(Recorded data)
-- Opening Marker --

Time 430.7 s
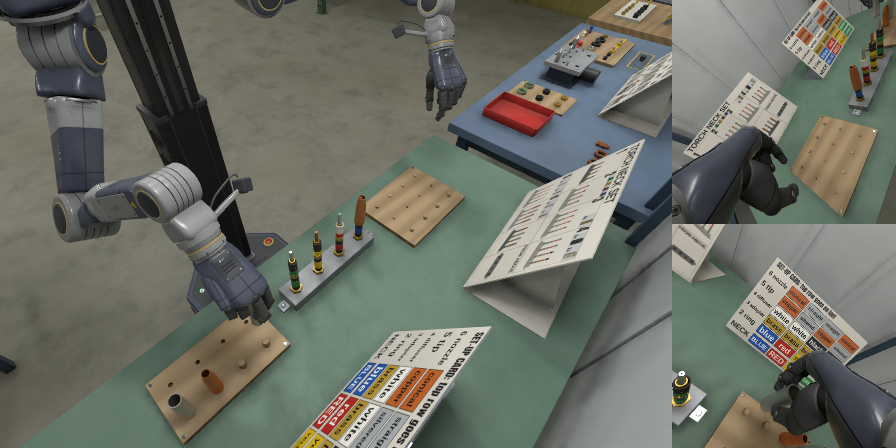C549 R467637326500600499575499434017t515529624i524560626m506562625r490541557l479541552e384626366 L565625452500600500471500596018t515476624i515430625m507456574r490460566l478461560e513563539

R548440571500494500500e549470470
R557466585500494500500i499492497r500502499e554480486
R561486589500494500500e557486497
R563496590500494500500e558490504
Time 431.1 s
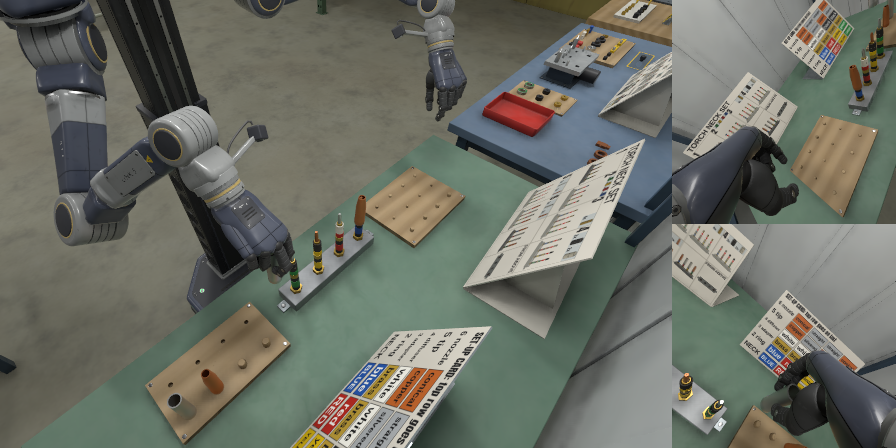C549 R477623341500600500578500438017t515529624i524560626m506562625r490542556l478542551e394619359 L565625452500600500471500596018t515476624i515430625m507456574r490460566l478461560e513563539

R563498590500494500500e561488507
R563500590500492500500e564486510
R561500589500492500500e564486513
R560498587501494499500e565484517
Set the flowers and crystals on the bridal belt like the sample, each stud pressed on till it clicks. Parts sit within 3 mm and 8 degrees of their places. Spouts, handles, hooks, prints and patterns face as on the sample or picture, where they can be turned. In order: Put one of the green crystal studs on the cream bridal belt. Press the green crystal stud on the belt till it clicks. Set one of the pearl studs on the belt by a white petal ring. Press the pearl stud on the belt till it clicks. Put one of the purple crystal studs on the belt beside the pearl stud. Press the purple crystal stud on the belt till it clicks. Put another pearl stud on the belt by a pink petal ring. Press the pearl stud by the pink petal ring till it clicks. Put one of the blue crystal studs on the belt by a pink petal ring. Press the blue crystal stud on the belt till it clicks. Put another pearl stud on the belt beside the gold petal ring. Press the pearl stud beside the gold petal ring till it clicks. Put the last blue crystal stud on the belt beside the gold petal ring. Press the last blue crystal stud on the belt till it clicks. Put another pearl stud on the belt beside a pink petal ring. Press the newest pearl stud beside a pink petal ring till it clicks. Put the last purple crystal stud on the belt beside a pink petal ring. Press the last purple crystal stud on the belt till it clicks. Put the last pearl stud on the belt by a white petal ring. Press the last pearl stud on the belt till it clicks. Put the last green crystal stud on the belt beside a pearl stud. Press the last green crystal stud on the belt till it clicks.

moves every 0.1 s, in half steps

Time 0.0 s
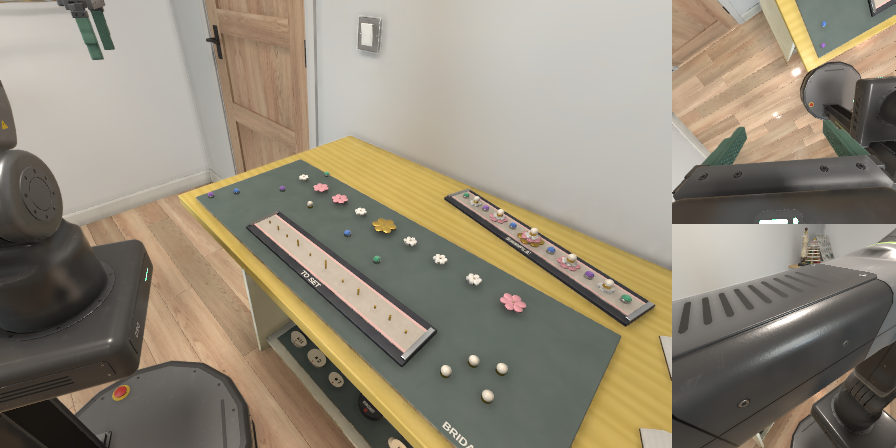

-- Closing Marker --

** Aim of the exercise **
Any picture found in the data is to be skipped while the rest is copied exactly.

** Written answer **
Time 430.7 s
C549 R467637326500600499575499434017t515529624i524560626m506562625r490541557l479541552e384626366 L565625452500600500471500596018t515476624i515430625m507456574r490460566l478461560e513563539

R548440571500494500500e549470470
R557466585500494500500i499492497r500502499e554480486
R561486589500494500500e557486497
R563496590500494500500e558490504
Time 431.1 s
C549 R477623341500600500578500438017t515529624i524560626m506562625r490542556l478542551e394619359 L565625452500600500471500596018t515476624i515430625m507456574r490460566l478461560e513563539

R563498590500494500500e561488507
R563500590500492500500e564486510
R561500589500492500500e564486513
R560498587501494499500e565484517
Set the flowers and crystals on the bridal belt like the sample, each stud pressed on till it clicks. Parts sit within 3 mm and 8 degrees of their places. Spouts, handles, hooks, prints and patterns face as on the sample or picture, where they can be turned. In order: Put one of the green crystal studs on the cream bridal belt. Press the green crystal stud on the belt till it clicks. Set one of the pearl studs on the belt by a white petal ring. Press the pearl stud on the belt till it clicks. Put one of the purple crystal studs on the belt beside the pearl stud. Press the purple crystal stud on the belt till it clicks. Put another pearl stud on the belt by a pink petal ring. Press the pearl stud by the pink petal ring till it clicks. Put one of the blue crystal studs on the belt by a pink petal ring. Press the blue crystal stud on the belt till it clicks. Put another pearl stud on the belt beside the gold petal ring. Press the pearl stud beside the gold petal ring till it clicks. Put the last blue crystal stud on the belt beside the gold petal ring. Press the last blue crystal stud on the belt till it clicks. Put another pearl stud on the belt beside a pink petal ring. Press the newest pearl stud beside a pink petal ring till it clicks. Put the last purple crystal stud on the belt beside a pink petal ring. Press the last purple crystal stud on the belt till it clicks. Put the last pearl stud on the belt by a white petal ring. Press the last pearl stud on the belt till it clicks. Put the last green crystal stud on the belt beside a pearl stud. Press the last green crystal stud on the belt till it clicks.

moves every 0.1 s, in half steps

Time 0.0 s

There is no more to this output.